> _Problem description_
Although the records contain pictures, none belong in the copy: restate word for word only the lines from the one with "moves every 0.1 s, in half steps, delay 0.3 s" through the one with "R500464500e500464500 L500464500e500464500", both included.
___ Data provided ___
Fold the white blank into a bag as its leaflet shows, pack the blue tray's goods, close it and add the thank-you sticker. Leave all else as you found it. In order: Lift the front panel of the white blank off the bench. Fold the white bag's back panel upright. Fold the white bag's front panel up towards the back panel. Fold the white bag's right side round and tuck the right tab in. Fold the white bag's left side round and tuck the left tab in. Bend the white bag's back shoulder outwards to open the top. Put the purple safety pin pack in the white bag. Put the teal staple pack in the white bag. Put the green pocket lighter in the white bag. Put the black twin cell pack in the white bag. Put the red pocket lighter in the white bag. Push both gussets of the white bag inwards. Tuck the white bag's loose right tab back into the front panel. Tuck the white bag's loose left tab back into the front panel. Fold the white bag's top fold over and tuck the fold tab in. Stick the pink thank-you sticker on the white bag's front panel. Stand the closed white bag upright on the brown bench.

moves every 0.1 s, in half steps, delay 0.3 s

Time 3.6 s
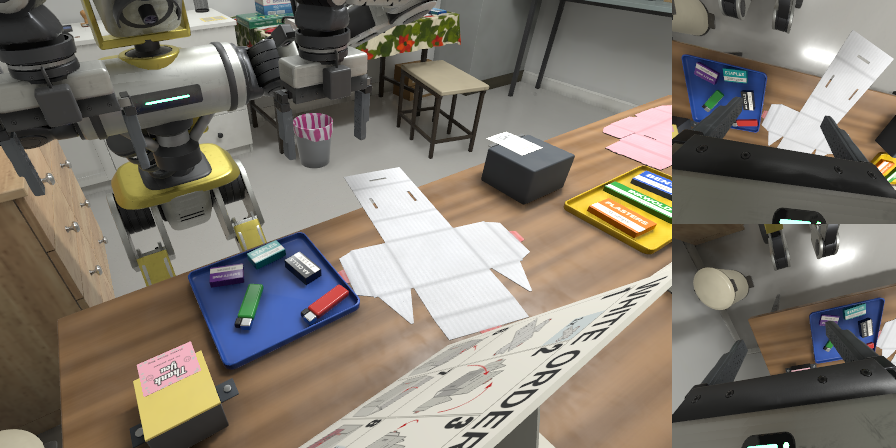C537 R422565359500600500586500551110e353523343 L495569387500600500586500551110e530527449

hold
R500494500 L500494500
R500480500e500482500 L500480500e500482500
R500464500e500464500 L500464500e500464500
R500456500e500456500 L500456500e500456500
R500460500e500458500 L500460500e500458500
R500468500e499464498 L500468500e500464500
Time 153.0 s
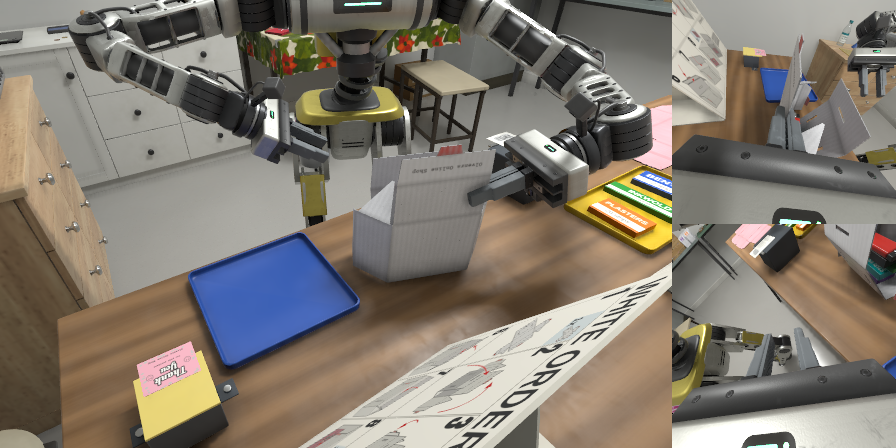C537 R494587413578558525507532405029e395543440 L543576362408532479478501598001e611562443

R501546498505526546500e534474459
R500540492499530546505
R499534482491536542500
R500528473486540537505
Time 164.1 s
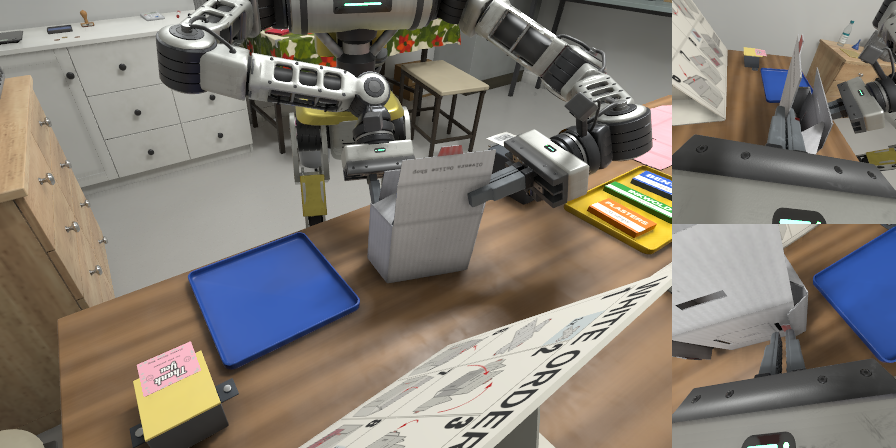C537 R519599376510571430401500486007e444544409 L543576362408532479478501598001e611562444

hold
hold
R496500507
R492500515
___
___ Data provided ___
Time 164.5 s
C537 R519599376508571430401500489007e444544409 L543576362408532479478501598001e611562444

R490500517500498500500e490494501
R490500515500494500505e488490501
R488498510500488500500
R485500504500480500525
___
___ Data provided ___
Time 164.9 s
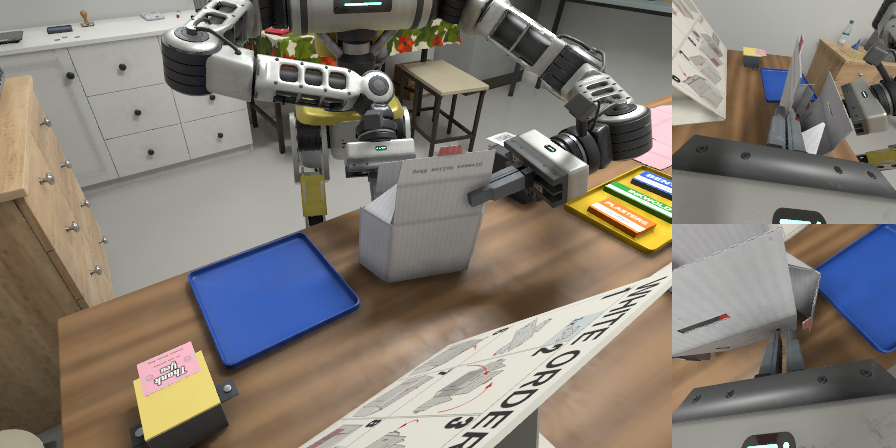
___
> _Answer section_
moves every 0.1 s, in half steps, delay 0.3 s

Time 3.6 s
C537 R422565359500600500586500551110e353523343 L495569387500600500586500551110e530527449

hold
R500494500 L500494500
R500480500e500482500 L500480500e500482500
R500464500e500464500 L500464500e500464500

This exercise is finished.